Speak English or prepare to be fired -- without benefits. Sounds loco, Virginia.

Monday, January 28, 2008; A20
Editorial
Washington Post

VIRGINIA SEN. Ken Cuccinelli II (R-Fairfax) has introduced a piece of immigrant-bashing legislation that is meant to ease the way for bosses to fire workers who don't speak English. But the bill is so closed-minded and foul-tempered that it is too much for Mr. Cuccinelli himself. It would victimize employees who fail "to speak only English at the workplace," a formulation even the senator now allows is a bit harsh; who knows, maybe his own ancestors were known to utter a phrase or two in their native Italian on the job. So he has decided to remove the word "only" from his bill. Nice, but it doesn't help.

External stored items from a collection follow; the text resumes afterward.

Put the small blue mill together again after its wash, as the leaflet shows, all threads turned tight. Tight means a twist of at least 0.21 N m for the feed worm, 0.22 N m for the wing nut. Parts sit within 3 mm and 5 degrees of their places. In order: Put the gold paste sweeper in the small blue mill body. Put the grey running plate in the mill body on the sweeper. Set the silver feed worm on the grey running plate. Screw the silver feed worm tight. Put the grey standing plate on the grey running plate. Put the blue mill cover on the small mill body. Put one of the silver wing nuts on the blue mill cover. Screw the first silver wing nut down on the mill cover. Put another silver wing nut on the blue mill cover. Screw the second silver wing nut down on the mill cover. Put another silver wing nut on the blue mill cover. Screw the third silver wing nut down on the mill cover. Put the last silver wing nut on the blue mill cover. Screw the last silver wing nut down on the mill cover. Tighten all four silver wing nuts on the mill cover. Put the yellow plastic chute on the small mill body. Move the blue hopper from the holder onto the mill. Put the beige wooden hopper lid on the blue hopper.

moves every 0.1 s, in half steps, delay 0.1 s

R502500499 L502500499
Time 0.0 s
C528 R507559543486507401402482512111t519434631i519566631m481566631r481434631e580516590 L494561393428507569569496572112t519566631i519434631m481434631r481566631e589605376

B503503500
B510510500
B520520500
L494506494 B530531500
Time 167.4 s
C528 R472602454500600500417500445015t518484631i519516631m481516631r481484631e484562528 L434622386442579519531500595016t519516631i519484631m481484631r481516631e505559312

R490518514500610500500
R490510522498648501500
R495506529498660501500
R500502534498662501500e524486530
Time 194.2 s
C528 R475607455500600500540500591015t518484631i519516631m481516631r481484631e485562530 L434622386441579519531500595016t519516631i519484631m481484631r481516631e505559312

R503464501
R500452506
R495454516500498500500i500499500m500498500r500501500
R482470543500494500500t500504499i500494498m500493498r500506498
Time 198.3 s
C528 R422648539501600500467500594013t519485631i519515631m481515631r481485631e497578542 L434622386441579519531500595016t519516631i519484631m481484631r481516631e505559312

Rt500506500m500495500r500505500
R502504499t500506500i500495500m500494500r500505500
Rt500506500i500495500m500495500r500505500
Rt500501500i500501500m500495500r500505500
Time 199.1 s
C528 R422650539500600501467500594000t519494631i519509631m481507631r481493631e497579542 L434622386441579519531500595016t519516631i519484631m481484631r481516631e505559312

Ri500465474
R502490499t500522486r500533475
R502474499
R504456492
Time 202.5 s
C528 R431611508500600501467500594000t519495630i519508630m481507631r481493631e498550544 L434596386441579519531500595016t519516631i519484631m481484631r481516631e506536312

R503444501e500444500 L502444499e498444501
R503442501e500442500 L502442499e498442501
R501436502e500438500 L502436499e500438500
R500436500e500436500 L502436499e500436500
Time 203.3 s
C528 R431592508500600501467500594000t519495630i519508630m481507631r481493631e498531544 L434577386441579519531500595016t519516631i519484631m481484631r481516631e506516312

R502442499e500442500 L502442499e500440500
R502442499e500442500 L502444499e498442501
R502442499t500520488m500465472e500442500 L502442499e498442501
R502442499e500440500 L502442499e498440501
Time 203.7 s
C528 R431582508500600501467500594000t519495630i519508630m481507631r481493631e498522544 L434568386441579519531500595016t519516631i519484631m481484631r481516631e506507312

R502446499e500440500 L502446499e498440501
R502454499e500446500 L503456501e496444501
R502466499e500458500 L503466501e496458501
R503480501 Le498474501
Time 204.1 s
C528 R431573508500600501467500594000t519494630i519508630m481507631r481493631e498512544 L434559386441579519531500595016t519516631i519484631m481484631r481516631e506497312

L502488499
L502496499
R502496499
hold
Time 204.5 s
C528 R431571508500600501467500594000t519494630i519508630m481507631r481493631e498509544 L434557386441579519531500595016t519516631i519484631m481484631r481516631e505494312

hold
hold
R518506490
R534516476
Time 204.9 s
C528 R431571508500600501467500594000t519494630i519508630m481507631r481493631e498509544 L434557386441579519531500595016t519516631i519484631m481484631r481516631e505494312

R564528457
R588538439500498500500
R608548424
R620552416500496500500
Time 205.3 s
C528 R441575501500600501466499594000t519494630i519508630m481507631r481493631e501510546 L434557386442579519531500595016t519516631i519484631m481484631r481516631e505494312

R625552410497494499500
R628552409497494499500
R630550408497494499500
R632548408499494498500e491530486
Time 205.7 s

The senator, long regarded as among the more intolerant lawmakers in Richmond, has outdone himself. He says glibly that the bill responds to a growing problem of employees who are unfit for their jobs because they speak English poorly. The rub, he says, is that employers cannot fire them without risking higher taxes to pay unemployment benefits. His evidence? Well, says the senator, an employer complained to him about it. And who was that employer? Mr. Cuccinelli can't recall.

The senator's porous memory notwithstanding, his legislation highlights a few pertinent facts about the immigration debate:

First, xenophobia. Despite their protestations, the anti-immigrant crowd tends to blur the line between legal and illegal immigrants and tar them with the same brush. Although Mr. Cuccinelli spent much of his campaign for the state Senate last fall bashing illegal immigrants, this bill would apply only to legal immigrants, since illegal immigrants are already ineligible for unemployment benefits.

Second, overzealousness. Mr. Cuccinelli's bill rates poor English as an offense on a par with substance abuse, lying about past criminal convictions, missing work and committing infractions that cost an employer his business license -- all of them equal grounds for denying unemployment benefits to a fired worker. That's absurd on its face.

Third, blame-shifting. Clearly, it is an employer's responsibility to hire workers whose skills match the job. Yet Mr. Cuccinelli's bill would perversely penalize workers, not employers. This is grossly unfair.

Immigrant-bashers, even some who pay homage to America as a nation of immigrants, have a rich and ugly history in this country. Today, a venomous new chapter is being written in that history by lawmakers of Mr. Cuccinelli's ilk, for whom the very presence of people whose language, culture and values are different is a firing offense.